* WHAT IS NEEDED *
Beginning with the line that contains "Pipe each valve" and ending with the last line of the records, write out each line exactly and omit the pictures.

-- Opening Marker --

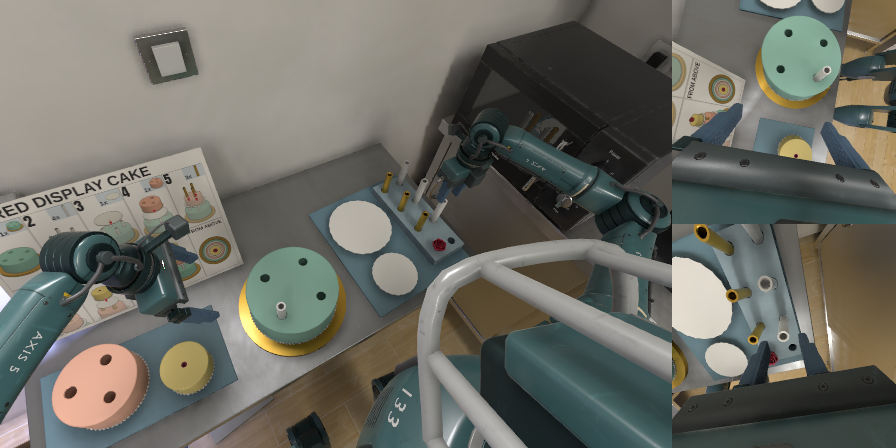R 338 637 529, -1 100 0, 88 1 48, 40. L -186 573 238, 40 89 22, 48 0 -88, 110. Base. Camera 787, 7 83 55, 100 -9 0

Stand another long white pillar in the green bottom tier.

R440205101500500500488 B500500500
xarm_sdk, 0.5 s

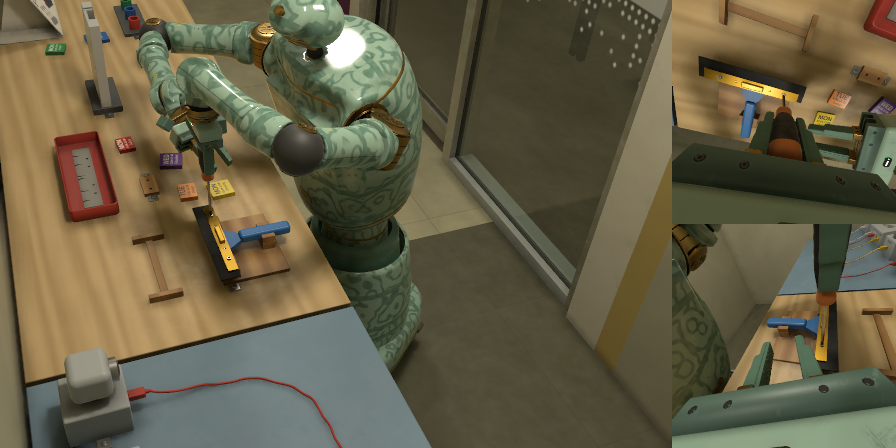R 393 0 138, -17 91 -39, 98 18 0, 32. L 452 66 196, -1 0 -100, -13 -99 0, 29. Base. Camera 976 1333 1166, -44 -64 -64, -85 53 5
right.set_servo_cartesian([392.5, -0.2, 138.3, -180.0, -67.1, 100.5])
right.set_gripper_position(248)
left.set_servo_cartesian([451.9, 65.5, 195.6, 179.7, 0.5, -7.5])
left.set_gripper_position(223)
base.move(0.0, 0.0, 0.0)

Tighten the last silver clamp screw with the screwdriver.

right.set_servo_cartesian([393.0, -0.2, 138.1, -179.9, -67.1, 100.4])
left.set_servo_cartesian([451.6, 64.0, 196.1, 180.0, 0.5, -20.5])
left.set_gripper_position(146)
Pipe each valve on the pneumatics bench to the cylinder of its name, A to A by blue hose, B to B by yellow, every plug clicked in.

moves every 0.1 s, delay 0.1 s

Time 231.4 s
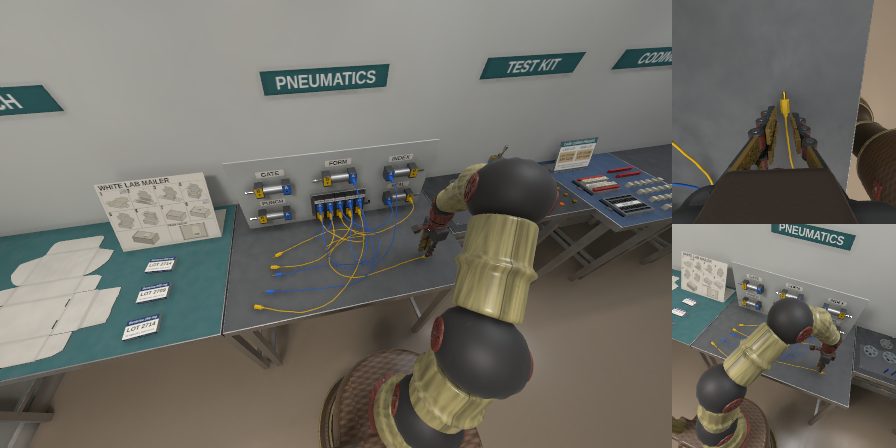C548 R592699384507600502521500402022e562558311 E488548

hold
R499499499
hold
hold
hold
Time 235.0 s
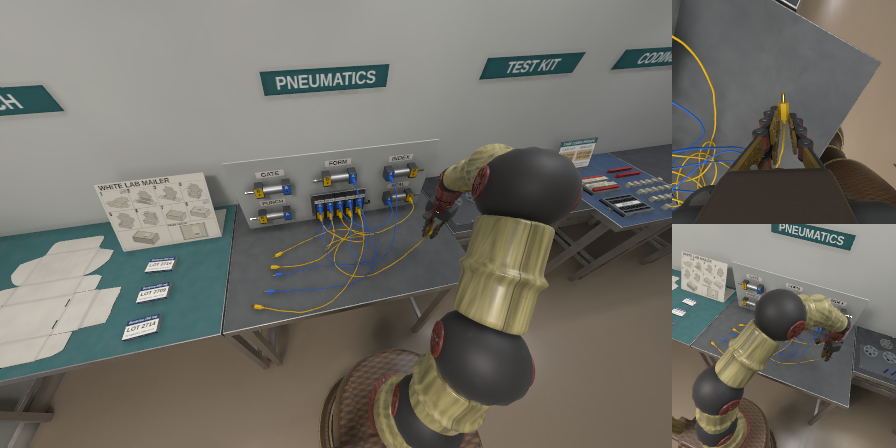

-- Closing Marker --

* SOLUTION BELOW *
Pipe each valve on the pneumatics bench to the cylinder of its name, A to A by blue hose, B to B by yellow, every plug clicked in.

moves every 0.1 s, delay 0.1 s

Time 231.4 s
C548 R592699384507600502521500402022e562558311 E488548

hold
R499499499
hold
hold
hold
Time 235.0 s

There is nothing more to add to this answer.